No Museu da Pessoa , instituição sediada em São Paulo e com ramificações em
Portugal, Estados Unidos e Canadá, e no Overmundo, dirigido pelo antropólogo
Hermano Vianna, provamos o fel e o mel da memória de marcas, de origem digital
do mundo das empresas e de milhares originadas nas ruas das cidades. No site do
Museu da Pessoa é possível entrar em esferas de memória de empresas como
Petrobras, que guarda lembranças de centenas de seus trabalhadores, mais do que
depoimentos de vida, são as ‘madeleines’ digitais da reputação da empresa.

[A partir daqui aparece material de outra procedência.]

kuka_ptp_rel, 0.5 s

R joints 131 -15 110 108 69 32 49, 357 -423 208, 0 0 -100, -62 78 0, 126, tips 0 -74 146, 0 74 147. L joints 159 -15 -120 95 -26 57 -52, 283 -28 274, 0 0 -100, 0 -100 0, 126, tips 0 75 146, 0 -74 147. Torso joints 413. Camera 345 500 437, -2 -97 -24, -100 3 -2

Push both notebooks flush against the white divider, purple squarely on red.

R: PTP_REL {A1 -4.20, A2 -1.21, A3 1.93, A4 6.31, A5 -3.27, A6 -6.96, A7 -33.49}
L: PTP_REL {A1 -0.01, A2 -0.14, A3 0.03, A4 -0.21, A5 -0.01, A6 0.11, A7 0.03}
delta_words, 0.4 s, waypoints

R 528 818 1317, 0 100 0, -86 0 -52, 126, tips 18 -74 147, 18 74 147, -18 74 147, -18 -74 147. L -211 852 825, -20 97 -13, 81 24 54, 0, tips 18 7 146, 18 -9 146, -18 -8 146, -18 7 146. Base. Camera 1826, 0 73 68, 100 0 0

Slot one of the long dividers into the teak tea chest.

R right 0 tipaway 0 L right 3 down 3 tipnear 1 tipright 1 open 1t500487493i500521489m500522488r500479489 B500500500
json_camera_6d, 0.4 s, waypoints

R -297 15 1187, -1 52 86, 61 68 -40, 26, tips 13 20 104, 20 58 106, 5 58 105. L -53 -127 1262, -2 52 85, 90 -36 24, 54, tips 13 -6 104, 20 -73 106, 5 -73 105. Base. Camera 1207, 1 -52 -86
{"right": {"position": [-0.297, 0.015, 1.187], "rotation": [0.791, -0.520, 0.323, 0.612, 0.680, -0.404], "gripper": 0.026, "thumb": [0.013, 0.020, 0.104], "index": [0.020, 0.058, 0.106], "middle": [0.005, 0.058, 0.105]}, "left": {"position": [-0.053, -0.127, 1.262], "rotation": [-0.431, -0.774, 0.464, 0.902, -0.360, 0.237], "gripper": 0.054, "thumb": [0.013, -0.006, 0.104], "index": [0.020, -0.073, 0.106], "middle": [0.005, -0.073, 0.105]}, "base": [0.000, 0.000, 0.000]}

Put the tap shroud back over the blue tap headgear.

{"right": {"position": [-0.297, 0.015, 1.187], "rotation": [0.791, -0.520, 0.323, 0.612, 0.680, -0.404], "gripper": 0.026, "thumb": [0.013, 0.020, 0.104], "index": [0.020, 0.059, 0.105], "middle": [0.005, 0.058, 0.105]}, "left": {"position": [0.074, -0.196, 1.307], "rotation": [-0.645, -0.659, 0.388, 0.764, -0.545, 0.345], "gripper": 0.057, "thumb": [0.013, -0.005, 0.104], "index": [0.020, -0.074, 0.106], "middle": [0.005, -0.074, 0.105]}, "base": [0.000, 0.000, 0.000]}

O filósofo francês Henri Bergson, professor de Proust, dizia que a
imagem-lembrança, que vem espontaneamente à mente quando nossos sentidos
esbarram em expressões organizacionais (arquitetura, marca, produto, empregado e
outras) é a memória-pura. No jargão jornalístico, seria a memória não editada e
bruta. O gosto de um desses ‘biscoitos curtos e rechonchudos, chamados
madeleine’, o detonador das memórias do narrador de ‘No caminho de Swann’, de
Proust.


Navegam pela Internet bilhões de informações que constituem a memória
espontânea sobre as organizações. Elas são fundamentais na história da empresa e
são possíveis por causa das novíssimas mídias digitais, cada dia mais portáteis,
baratas, convenientes e interativas. A Web 2.0, por meio dos softwares que
permitem a edição colaborativa, coletiva, comunitária, de conteúdos, reforça a
interatividade dos usuários e é elemento-chave para se entender o desafio atual
da comunicação empresarial, acomodada no enquadramento do mecanicismo da
esgotada revolução industrial.


Primo Levi, ao descrever os crimes contra judeus, em Auschwitz, alertou que a
memória pode ser apagada, falsificada e modificada. No mundo das empresas existe
uma gigantesca engenharia do esquecimento, descaso, muitas vezes, de
jornalistas, relações-públicas, publicitários e administradores, gente
comprometida com o extermínio da memória, míope que não vê nenhuma serventia na
memória proustiana, que constrói e mantém boas reputações. Mas felizmente ainda
muita gente boa continua a tomar chá com direito às
madeleines.’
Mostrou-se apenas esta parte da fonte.